Der Zusammenbruch Italiens im Sommer 1943 hatte auch den Weg für die Schaffung Groß-Kroatiens frei gemacht. Jedenfalls drang die Ustascha in Istrien und Dalmatien ein, während die Deutschen wohlwollend zusahen, jedoch hier wie in Albanien hohe SS-Funktionäre mit hintergründigen Aufgaben einsetzten. Die Regierung in Agram dankte mit kroatischen Bataillonen innerhalb der Wehrmacht des Reiches sowie mit dem Ausharren auf deutscher Seite bis zum bitteren Ende, verhielt sich also ähnlich wie die Regierung in Preßburg. Freilich war Agram bereits die Kontrolle über den Großteil des offenen kroatischen Landes verlorengegangen, die Partdsanenver-bände des Marschalls Tito hatten weite Gebiete unter ihre Fittiche gebracht.
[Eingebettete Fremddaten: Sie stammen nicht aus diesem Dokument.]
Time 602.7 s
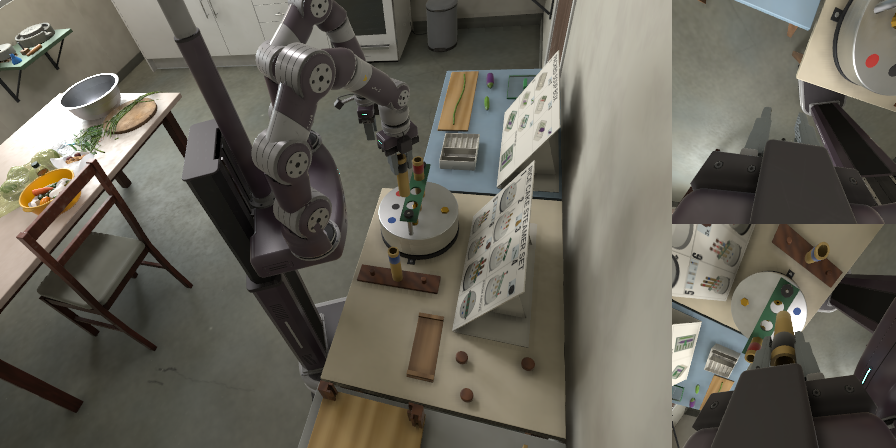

Aber auch sie anerkannten die kroatischen Sehnsüchte.

Serbien hingegen beruhigte sich bis 1944 fast völlig und stellte sogar eigene Verbände zur Unterstützung der Deutschen, die sogenannte Staatswache, auf. Erst das Erscheinen der Roten Armee und das kolossale Erstarken der Partisanen in anderen Gebieten des ehemaligen Königreiches Jugoslawien brachte auch hier die Feindseligkeiten wieder in Schwung.

Die Deutschen waren stets darauf bedacht gewesen, ihre Verbindungswege nach Süden und Osten offenzuhalten. Ab Sommer 1944 galt es für sie, die Rückzugsstraße solange als möglich zu schützen und sich auf die Verteidigung des kroatischen Kernlandes und der Donaulinie nach Ungarn zu konzentrieren. Demgegenüber wurde der Angriff auf Belgrad von der 3. Ukrainischen Front in einer gemeinsamen Operation mit dem Partisanenheer Titos vorgetragen. Die Russen sicherten nachher lediglich ihre Etappengüter und zogen bald nach Kriegsende1 gänzlich ab. Im östlichen Lager war Tito jedenfalls zum populärsten Mann nach Stalin geworden. Er und seine Leute galten auch als die schärfsten Kommunisten Osteuropas, Rücksichtnahme auf bürgerliche Parteien und Volksfrontexperimente kamen für Jugoslawien nicht in Frage. Aber der Schein glorreicher Stärke trog, wiederholte UNRRA-Lieferungen und Zwangsarbeiter vermochten die Verwüstungen des Krieges kaum zu lindern.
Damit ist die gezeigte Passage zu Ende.